Leasing traslativo: una recente ordinanza della Corte di Cassazione

Si segnala la recente ordinanza della Cassazione (meritevole di integrale lettura), secondo cui, in tema di leasing traslativo, per il caso di risoluzione del contratto per inadempimento dell'utilizzatore, è valida ed efficace:

  1. sia la clausola che attribuisca al concedente il diritto al pagamento dei canoni scaduti e di quelli futuri attualizzati al momento della risoluzione;
  2. sia quella che gli attribuisca la facoltà di determinare unilateralmente il valore del bene oggetto del contratto al fine di detrarlo, previa eventuale vendita dello stesso, dal credito vantato verso l’utilizzatore.

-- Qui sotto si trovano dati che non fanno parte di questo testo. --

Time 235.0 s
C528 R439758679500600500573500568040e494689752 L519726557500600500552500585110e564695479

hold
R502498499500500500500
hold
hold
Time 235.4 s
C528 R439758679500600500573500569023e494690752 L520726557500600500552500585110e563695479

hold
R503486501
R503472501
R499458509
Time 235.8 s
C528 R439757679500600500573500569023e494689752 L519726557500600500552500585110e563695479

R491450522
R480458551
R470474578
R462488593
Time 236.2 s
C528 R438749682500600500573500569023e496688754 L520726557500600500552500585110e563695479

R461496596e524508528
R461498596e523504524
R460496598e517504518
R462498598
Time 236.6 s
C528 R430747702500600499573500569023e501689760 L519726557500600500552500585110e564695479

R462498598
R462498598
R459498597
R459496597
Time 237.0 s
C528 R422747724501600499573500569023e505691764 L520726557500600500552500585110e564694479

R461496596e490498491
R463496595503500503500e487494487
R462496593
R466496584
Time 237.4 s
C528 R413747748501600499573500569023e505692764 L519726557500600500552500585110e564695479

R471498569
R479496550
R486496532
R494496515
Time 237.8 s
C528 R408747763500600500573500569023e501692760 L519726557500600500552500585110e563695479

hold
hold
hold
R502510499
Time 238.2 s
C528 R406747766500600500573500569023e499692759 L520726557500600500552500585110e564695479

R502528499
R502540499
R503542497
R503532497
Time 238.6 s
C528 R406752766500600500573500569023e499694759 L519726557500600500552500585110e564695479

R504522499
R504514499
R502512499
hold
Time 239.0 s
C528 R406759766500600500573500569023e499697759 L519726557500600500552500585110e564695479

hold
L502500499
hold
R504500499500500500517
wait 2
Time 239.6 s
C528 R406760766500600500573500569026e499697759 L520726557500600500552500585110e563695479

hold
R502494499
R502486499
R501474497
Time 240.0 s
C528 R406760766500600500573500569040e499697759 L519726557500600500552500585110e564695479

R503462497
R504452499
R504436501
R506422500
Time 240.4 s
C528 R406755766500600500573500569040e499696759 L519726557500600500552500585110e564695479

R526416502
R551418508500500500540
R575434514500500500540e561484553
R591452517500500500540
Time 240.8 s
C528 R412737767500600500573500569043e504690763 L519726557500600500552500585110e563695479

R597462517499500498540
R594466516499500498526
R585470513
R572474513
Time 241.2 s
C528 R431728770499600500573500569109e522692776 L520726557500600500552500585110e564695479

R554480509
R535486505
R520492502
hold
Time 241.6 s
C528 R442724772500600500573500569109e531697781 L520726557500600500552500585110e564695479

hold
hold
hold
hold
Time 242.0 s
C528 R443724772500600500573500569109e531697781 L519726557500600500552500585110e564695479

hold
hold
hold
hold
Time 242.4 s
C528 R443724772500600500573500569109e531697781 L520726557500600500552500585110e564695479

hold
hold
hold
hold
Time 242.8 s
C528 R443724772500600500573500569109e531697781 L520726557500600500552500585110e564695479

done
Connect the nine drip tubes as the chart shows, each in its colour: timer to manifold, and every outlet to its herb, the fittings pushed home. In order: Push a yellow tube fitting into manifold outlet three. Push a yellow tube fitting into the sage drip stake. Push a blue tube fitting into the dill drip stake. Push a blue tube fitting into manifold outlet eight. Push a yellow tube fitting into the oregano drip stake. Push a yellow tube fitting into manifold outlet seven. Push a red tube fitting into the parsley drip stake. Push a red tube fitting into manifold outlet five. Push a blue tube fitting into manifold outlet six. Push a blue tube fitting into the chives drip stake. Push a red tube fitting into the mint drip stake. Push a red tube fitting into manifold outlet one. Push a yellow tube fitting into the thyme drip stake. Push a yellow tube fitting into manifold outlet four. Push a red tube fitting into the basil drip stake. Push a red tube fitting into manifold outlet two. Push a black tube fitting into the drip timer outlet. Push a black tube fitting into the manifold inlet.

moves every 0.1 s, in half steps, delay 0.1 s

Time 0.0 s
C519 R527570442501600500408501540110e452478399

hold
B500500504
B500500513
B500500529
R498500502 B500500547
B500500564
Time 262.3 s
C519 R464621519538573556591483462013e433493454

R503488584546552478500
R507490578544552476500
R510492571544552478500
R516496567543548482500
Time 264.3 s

Questa clausola (cd. patto di deduzione) deve peraltro essere interpretata ed eseguita secondo correttezza e buona fede, cosicché, nell'ipotesi in cui, al momento dell'esazione del credito risarcitorio o restitutorio, il bene non sia stato ancora venduto, il concedente dovrà portarne in diffalco il valore commerciale, palesando il criterio adottato per individuarne il valore equo di mercato in caso di contestazione della stima da parte dell'utilizzatore, che avrà l'onere di provarne l'erroneità, mentre, nella contraria ipotesi in cui il bene sia stato già rivenduto, oggetto del diffalco sarà il ricavato della vendita, salva la riduzione del risarcimento, ai sensi dell'art.1227, comma 2, c.c., nel caso di vendita a prezzo vile per negligenza del concedente;

  1. in tema di penale nel leasing traslativo,  la Corte ha stabilito che il criterio da adottare per valutare l'eccessività del quantum previsto da una clausola penale consiste nello stabilire se, per effetto di essa, la parte non inadempiente possa conseguire un vantaggio addirittura superiore a quello che le sarebbe derivato dalla puntuale esecuzione del contratto.

La sentenza si pone quindi nel solco delle Sezioni Unite del gennaio scorso (2061/2021).